Para a defesa, a sentença não se sustenta, já que o Ministério Público Estadual não conseguiu comprovar que o vendedor estava na cena do crime.

“Toda a acusação é baseada apenas no depoimento da juíza, que parte de um reconhecimento frágil, feito pelos olhos. Não se sustenta essa condenação”, explica Gomes, que recorreu da decisão e aguarda a data para o julgamento em segunda instância.

Desde a sentença, Catuaba cumpre sua pena na Penitenciária II de Guareí, a 200 quilômetros do Jardim Figueira Grande, onde mora a família de Catuaba. Para visitá-lo, Marina viaja 3 horas para ir e outras 3 horas para retornar à sua residência.

Desempregada há um ano e criando os dois filhos do casal, Marina tem se sustentado com R$ 2 mil que recebe do auxílio reclusão do marido. Porém, os deslocamentos para visitar o vendedor a cada quinze dias e o “jumbo” – cesta com alimentos que o Estado não fornece aos presos – consomem boa parte do valor.

“Tem sido bem difícil, eu estou sendo pai e mãe. Ele ficou um ano em Jundiaí e eu ia visitá-lo todo final de semana, ia de ônibus, trem e metrô e era bem cansativo. Agora, ele está preso em Guareí e eu visito ele a cada 15 dias, é bem desgastante”, afirma Marina.

Os dois filhos do casal, um menino de dois anos e uma menina de oito anos, não sabem que o pai está preso. “Ela acha que o Alex está trabalhando, pergunta dele todo dia e eu digo que ele ainda vai voltar. É uma tristeza”, desabafa.

O assalto

No dia 1 de março, cinco assaltantes foram até uma primeira residência no bairro do Caxambu, em Jundiaí. Lá, roubaram joias e celulares. Em seguida, seguiram para outra casa, na mesma rua, onde a juíza chegava com seu carro. Ela foi abordada, colocada no banco do passageiro e entrou no local com os ladrões.

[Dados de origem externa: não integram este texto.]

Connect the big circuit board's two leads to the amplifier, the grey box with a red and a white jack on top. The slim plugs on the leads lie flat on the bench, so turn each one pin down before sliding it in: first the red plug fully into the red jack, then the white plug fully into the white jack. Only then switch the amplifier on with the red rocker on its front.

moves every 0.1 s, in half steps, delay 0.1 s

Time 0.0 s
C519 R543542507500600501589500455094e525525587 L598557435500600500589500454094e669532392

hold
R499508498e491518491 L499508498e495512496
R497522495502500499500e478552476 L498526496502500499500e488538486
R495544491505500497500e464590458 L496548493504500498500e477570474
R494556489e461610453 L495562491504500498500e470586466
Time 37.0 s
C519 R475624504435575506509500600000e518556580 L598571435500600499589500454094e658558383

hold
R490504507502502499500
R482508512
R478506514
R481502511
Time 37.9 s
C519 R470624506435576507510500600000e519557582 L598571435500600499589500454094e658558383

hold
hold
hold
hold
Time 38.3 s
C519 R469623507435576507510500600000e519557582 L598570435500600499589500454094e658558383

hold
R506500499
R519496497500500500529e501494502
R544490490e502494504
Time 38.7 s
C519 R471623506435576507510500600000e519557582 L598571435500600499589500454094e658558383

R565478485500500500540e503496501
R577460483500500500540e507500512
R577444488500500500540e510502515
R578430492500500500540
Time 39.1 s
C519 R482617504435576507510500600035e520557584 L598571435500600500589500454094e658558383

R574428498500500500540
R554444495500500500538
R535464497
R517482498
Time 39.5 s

Os assaltantes passaram cerca de uma hora na residência da magistrada e, de lá, levaram joias, celulares, um aparelho televisor e dinheiro. Os cinco fugiram do local com o carro da juíza e o abandonaram algumas quarteirões depois, incendiado.

Outro lado

Questionada sobre os métodos de reconhecimento adotados na 3ª DP de Jundiaí, a Secretaria de Segurança Pública (SSP) afirmou, em uma nota genérica, que “os fatos foram investigados por meio de inquérito policial instaurado na Delegacia de Investigações Gerais (DIG) de Jundiaí. O caso foi relatado à Justiça em junho de 2018.”

O Ministério Público Estadual (MPE) informou que a juíza sentenciante considerou “que o conjunto probatório amealhado é contundente em apontar para a responsabilidade penal dos réus no evento criminoso”.